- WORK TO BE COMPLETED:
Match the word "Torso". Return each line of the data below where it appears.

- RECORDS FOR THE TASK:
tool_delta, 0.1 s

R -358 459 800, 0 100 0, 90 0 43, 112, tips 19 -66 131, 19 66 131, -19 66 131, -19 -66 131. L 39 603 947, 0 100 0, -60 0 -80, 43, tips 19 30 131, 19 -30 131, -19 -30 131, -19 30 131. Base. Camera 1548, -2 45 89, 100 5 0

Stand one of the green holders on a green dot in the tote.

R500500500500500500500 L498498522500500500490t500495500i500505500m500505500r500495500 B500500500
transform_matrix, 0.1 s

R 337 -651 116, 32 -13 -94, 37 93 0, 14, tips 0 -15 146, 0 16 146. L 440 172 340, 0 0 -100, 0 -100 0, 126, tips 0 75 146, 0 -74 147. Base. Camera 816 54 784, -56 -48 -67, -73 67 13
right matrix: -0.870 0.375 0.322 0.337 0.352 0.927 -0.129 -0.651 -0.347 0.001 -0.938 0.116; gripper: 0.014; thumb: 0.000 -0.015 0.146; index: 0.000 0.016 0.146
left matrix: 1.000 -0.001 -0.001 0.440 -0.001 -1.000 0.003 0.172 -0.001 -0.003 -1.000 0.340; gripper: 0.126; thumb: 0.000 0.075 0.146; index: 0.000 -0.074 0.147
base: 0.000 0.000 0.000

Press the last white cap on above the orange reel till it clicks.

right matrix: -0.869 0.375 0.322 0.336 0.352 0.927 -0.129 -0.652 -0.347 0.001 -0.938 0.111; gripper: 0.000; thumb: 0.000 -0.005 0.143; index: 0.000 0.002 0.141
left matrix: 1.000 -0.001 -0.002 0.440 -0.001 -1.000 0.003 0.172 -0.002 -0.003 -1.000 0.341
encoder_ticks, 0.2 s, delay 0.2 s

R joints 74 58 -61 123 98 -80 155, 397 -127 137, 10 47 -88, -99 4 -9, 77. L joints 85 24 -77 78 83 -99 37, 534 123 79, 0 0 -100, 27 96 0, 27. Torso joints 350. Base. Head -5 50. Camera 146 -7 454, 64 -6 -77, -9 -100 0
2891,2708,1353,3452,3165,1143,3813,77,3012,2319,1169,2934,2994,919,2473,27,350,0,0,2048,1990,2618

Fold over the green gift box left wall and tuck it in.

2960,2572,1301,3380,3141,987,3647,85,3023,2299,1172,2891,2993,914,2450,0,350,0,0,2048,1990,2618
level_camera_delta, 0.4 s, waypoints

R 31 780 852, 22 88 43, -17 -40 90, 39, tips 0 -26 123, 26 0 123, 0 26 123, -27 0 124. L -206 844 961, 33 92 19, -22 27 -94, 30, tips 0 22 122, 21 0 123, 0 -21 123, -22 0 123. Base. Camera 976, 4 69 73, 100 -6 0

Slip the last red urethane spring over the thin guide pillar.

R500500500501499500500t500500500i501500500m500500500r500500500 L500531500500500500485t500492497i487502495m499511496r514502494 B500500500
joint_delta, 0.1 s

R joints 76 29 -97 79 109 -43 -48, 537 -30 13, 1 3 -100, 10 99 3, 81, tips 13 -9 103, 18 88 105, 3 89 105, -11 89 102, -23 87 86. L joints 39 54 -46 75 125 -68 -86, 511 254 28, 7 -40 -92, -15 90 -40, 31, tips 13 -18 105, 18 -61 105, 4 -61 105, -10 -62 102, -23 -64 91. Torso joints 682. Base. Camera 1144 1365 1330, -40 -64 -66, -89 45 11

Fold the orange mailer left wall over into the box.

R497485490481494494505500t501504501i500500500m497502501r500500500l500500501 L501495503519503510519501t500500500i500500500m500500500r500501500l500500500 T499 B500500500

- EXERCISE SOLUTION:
R joints 74 58 -61 123 98 -80 155, 397 -127 137, 10 47 -88, -99 4 -9, 77. L joints 85 24 -77 78 83 -99 37, 534 123 79, 0 0 -100, 27 96 0, 27. Torso joints 350. Base. Head -5 50. Camera 146 -7 454, 64 -6 -77, -9 -100 0
R joints 76 29 -97 79 109 -43 -48, 537 -30 13, 1 3 -100, 10 99 3, 81, tips 13 -9 103, 18 88 105, 3 89 105, -11 89 102, -23 87 86. L joints 39 54 -46 75 125 -68 -86, 511 254 28, 7 -40 -92, -15 90 -40, 31, tips 13 -18 105, 18 -61 105, 4 -61 105, -10 -62 102, -23 -64 91. Torso joints 682. Base. Camera 1144 1365 1330, -40 -64 -66, -89 45 11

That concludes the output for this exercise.